The second poster abstract we presented looked at long term outcomes of antiretroviral treatment of Filipino HIV patients. This cohort of over 200 patients followed over the last five years is unique in that their viruses underwent whole genome sequencing to definitively determine that there was no pre-existing drug resistance. Among those who religiously followed up over, less than five percent failed treatment in the first year and only 11 percent developed drug resistance after five years. This isn’t too bad because we were using efavirenz-based regimens as first line treatment until recently, and efavirenz has a relatively low barrier to resistance compared to the new dolutegravir-based regimens. The most disappointing finding was that if dropouts are included in treatment failures, the failure rate in the first year of treatment is about 35 percent. This implies that we need to exert more effort in retaining Filipino HIV patients in care, especially since our current antiretroviral regimens work very well when taken properly.

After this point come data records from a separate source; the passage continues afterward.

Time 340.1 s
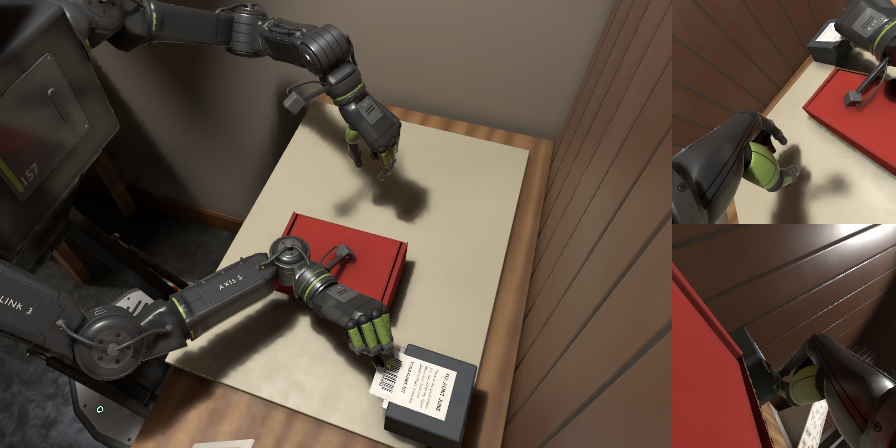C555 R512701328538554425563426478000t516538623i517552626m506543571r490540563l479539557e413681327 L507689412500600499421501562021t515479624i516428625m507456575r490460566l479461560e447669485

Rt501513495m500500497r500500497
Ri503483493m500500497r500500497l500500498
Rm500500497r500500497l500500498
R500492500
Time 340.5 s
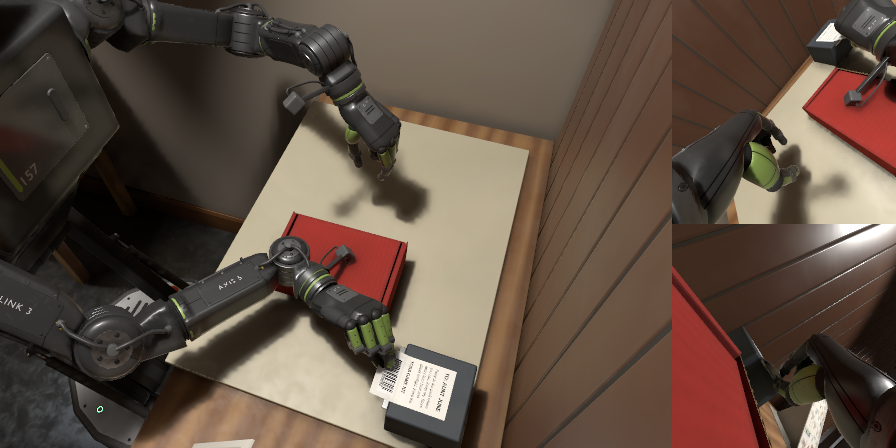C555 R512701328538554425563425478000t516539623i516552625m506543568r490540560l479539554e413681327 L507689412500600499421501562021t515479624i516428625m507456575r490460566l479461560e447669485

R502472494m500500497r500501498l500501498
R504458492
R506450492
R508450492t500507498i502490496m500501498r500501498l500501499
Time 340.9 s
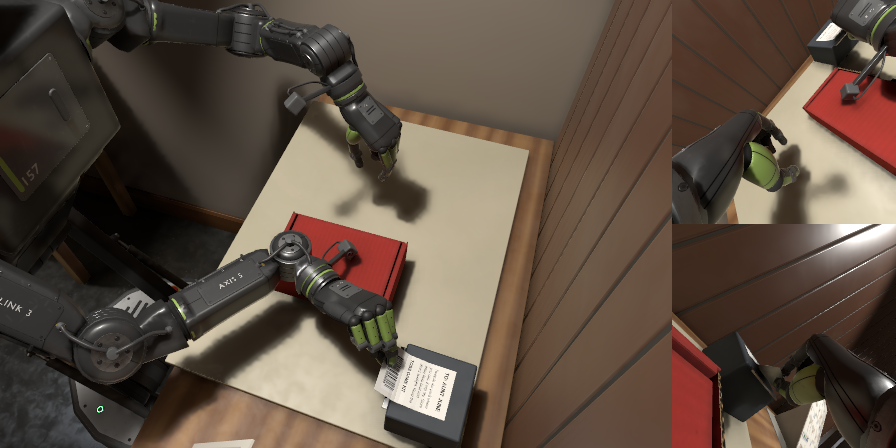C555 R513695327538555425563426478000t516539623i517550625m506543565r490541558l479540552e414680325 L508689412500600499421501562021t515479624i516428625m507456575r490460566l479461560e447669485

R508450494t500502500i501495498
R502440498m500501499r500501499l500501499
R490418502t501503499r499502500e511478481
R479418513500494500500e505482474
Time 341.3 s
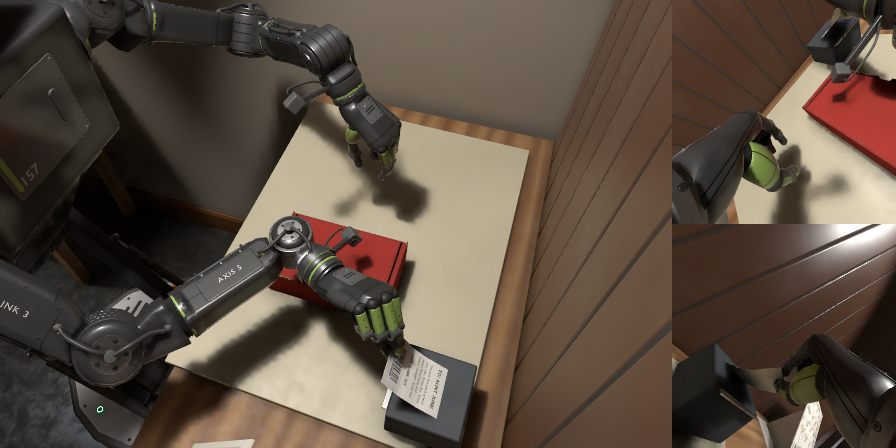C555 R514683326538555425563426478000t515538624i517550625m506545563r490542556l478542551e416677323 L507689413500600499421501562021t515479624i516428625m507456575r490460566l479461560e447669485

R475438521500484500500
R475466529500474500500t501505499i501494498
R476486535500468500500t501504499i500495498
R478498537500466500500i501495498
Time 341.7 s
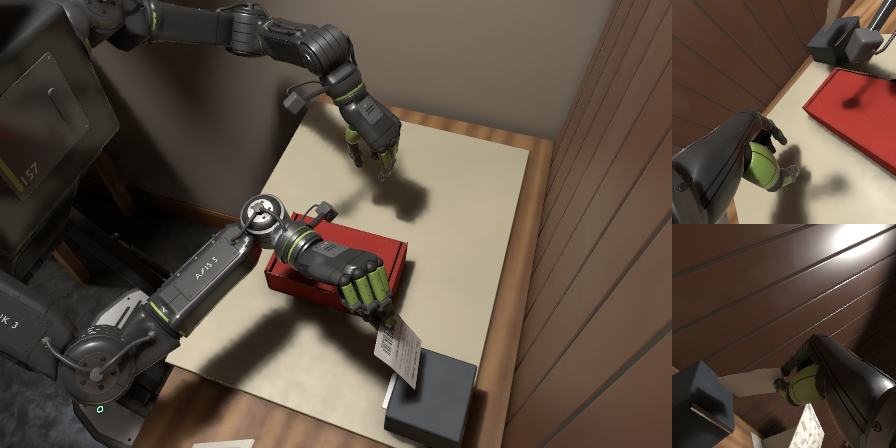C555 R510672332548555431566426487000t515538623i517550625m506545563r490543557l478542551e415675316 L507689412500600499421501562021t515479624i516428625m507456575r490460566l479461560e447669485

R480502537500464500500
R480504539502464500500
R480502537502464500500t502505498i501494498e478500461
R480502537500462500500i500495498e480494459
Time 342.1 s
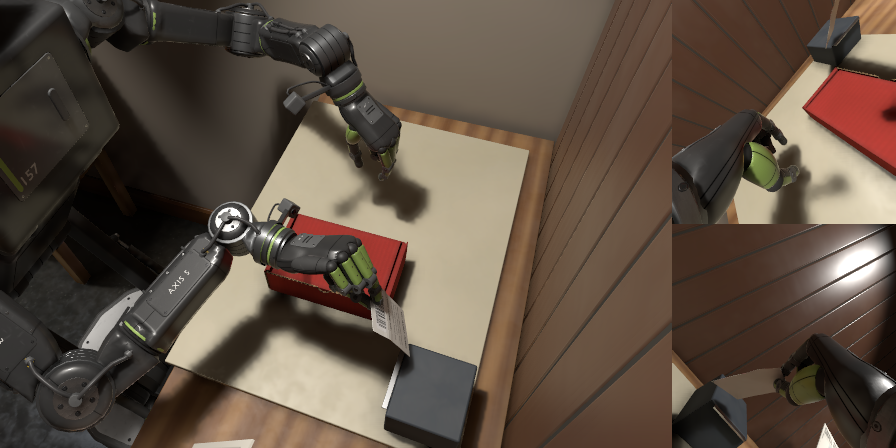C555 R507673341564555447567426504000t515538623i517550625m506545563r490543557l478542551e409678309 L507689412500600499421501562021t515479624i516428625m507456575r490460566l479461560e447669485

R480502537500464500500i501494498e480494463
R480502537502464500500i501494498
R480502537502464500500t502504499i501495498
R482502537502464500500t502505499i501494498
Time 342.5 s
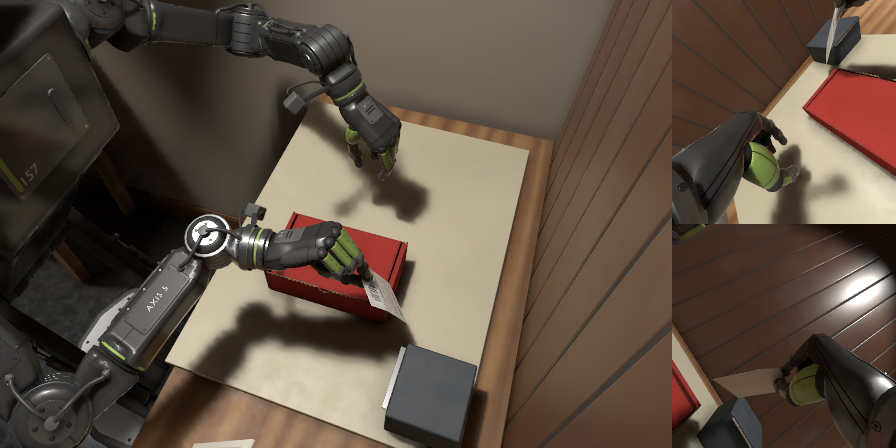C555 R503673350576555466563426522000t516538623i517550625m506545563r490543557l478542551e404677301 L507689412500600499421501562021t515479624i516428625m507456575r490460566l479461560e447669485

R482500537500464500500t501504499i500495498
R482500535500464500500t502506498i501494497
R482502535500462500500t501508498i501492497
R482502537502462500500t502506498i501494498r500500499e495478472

Since this was, after all, an infectious disease conference, wearing a mask was required to attend the sessions. IDWeek may have been the only place left in the US where there was a mask mandate, and this spoke volumes on how important the role of masking is in fighting Covid-19. With the emergence of immune evading variants such as Omicron and its sublineages, the infection-blocking properties of vaccines have decreased dramatically. The good news is that our vaccines continue to protect against severe disease. The risk of death, however, is not zero and remains substantial for vulnerable populations. If we truly wish to use all the tools to maximize lives saved and to prevent the virus from mutating into potentially more problematic sublineages, nothing beats the combination of a mask and a vaccine booster.
Indeed, mask + vaccine > any Covid-19 variant.